Assessment of respiratory function should include an accurate medical history and physical examination, a chest x-ray, an evaluation of sleep-disordered breathing, and the measurements of respiratory function and cough effectiveness. Evaluation of respiratory function and cough effectiveness includes measurement of FVC, peak cough flow (PCF), and diurnal pulse oximetry (SpO₂). SpO₂ less than 95 % in room air has been established as a clinically significant threshold of abnormality, requiring carbon dioxide (PCO₂) level measurement. Preschool or older patients with developmental delay may not be able to perform evaluation tests of respiratory function and cough effectiveness. In these cases, the measurement of the crying vital capacity (i.e., FVC obtained from a tightly fitted mask over the nose and mouth with in-line spirometer) can approximate FVC.

It is crucial to optimize the patient’s respiratory status before surgery. When respiratory function measurements and sleep studies are abnormal, noninvasive ventilation (NIV) and manual or mechanically assisted cough techniques may be indicated. Therefore, planning and coordination with the hospital respiratory therapists is crucial. In particular, mechanical insufflator–exsufflator (MI-E) can increase coughing, promote deep lung inflation, and treat or prevent atelectasis. Consequently, patients with limited respiratory reserve should be trained in these techniques before surgery and assisted with these devices during sedation, regional anesthesia, and in the postoperative period. This strategy is also recommended for patients already using assisted cough techniques and long-term NIV.

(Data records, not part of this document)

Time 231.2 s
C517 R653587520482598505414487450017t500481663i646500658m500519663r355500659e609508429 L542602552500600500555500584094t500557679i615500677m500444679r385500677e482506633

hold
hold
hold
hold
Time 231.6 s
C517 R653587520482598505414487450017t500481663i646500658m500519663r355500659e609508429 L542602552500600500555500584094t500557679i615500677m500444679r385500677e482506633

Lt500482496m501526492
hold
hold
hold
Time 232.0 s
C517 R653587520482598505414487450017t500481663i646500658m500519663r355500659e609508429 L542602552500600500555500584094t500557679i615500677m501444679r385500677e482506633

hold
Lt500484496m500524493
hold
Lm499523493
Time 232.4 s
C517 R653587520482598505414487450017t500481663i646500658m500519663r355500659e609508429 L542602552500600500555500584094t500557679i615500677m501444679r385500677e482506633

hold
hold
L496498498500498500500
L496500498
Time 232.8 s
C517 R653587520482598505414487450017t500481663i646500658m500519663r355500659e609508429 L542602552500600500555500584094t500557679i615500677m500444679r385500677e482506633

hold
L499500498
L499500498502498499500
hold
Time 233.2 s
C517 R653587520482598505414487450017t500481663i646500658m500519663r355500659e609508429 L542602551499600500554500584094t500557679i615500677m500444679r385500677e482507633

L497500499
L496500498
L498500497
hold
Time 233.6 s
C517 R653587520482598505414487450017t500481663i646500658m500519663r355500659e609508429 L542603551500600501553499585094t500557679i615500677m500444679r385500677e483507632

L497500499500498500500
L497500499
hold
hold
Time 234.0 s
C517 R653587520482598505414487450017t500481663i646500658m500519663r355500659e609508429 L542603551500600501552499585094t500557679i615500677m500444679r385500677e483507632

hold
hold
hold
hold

Recently, preoperative training in the use of NIV has been recommended for patients with Duchenne muscular dystrophy (DMD) with preoperative FVC <50 % of predicted value and especially for patients at high risk of respiratory failure, defined by an FVC <30 % of predicted value. Moreover, for children over 12 years of age, if PCF is less than 270 L/min, training in assisted cough techniques is advocated before surgery. This strategy has the potential to be applied to adults and children with respiratory involvement resulting from diagnosis other than DMD.

Children with NMDs should undergo a careful assessment of cardiac function as well as optimization of therapy before anesthesia or sedation. In all children with NMDs, an electrocardiogram and echocardiogram should be performed before anesthesia or sedation, if not done in the previous 12 months. Moreover, signs or symptoms of arrhythmias should be promptly investigated with a Holter test. In addition, patients with a high degree of AV blocks may need a cardiac pacemaker before GA.

In all patients with severe cardiac dysfunctions, invasive arterial pressure should be monitored during GA and in the postoperative period.

In children with NMDs without primary myocardial dysfunction (e.g., SMA), preoperative cardiologic evaluation is suggested only if pulmonary hypertension is suspected.

Nutritional status should be optimized before surgery. In case of poor nutritional balance, wound healing can be delayed and the patient could be too weak to adequately clear secretions or maintain ventilation.